I’d been butting my head against this media brick wall coming on for nearly four years now, and had had enough - but something in Sophie’s email made me reply, which I don’t often do. It might have been to do with her emailing on more than one occasion (the first, I tend to ignore, but if someone is relentless then my people-pleasing/politeness tendencies tend to get the better of me), so I got in touch.

Sure, “The New Yorker” was probably partially the reason. It’s glossy and glamorous, and as I had been discussing with Florence, if I was going to do just one more interview before we set off for Australia, why not make it a good one, right?

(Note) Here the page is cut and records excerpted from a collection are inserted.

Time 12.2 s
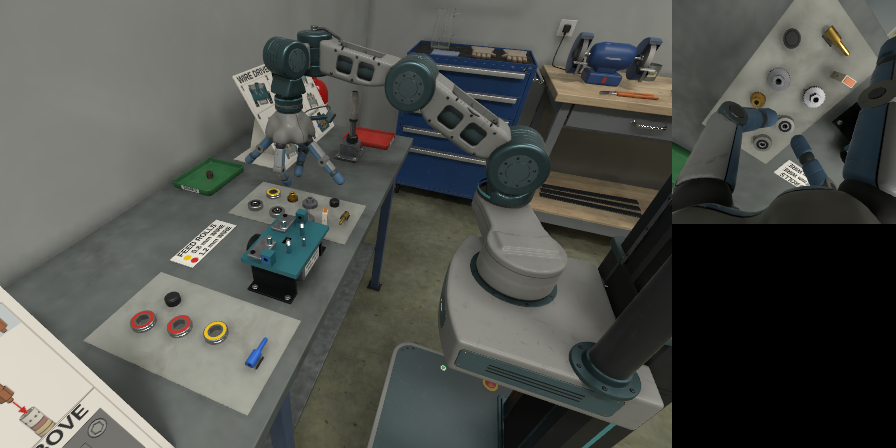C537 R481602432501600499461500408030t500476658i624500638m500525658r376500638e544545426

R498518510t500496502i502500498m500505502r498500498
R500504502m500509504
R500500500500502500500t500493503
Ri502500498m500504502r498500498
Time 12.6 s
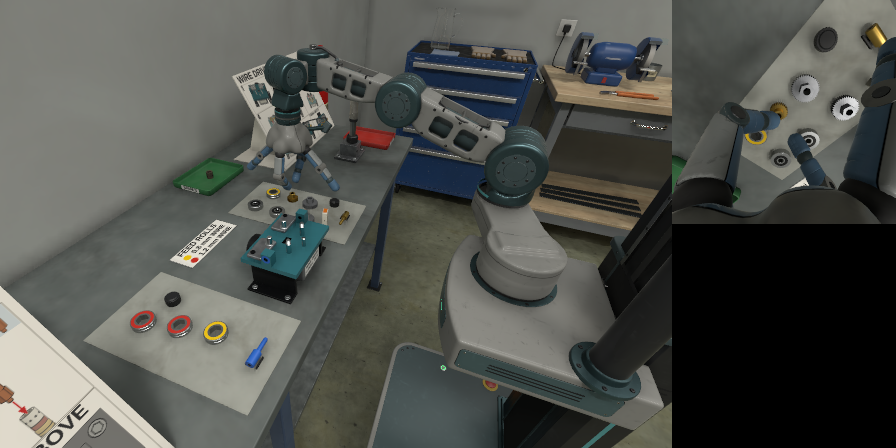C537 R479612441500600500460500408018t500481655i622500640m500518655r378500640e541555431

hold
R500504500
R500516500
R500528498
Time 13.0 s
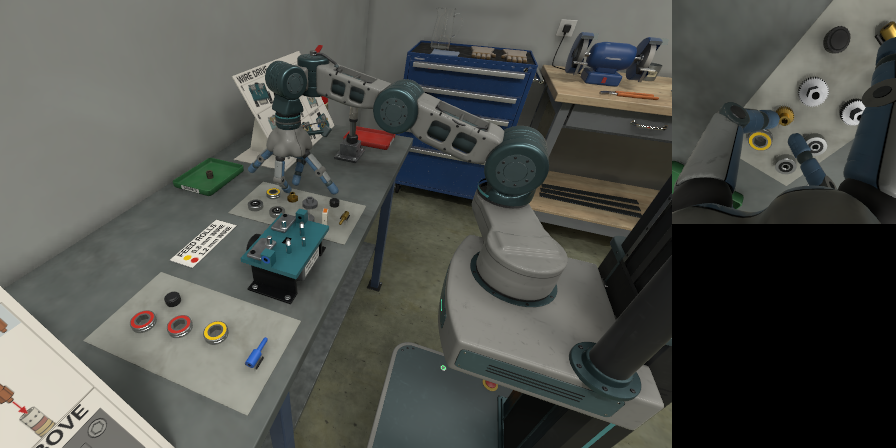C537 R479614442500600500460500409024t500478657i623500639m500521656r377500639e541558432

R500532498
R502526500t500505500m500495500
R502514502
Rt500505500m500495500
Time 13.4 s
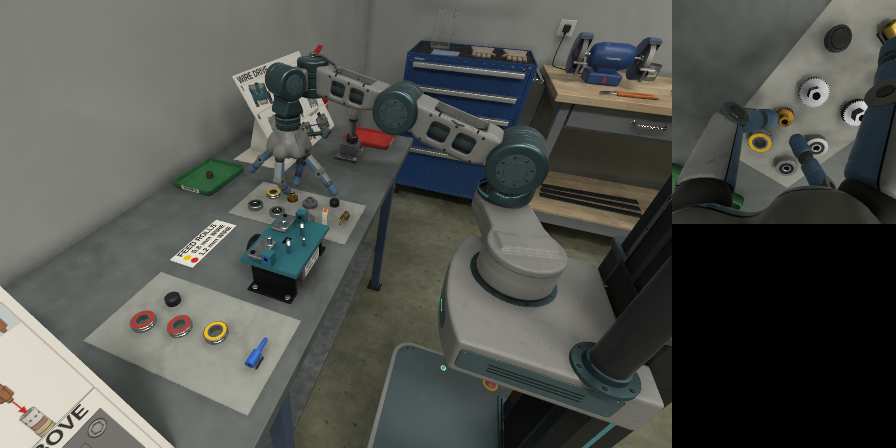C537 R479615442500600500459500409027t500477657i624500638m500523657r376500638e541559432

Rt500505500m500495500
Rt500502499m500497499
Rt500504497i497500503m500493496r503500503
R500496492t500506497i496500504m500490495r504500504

I was honest with Sophie on the phone, half trying to put her off, half exhausted talking about the topic… I had become disillusioned with speaking to the press, and since stepping away from Instagram in particular I could see a clear distinction now about how the image of the “housewife” was becoming appropriated for individual gain on some people’s accounts, and not being honestly represented at all. It had a darker side I no longer wanted to be part of, and moving abroad might be my chance to leave it all behind. I felt pretty washed-up and hung out to dry. Was she still interested in talking to me?

This movement was over three years old now and was becoming a headstrong toddler that couldn’t be disciplined. I had enough on my plate as it was, so I ‘let go of the reins’. It was becoming a monster that I no longer wanted to associate with. I never felt like I had ownership over it all, but I definitely felt responsible during that time somehow. Like the protective big sister who would stand up to the bully, while her younger siblings stood behind. The one to take the verbal assaults, and play fisticuffs, regardless of who was at fault.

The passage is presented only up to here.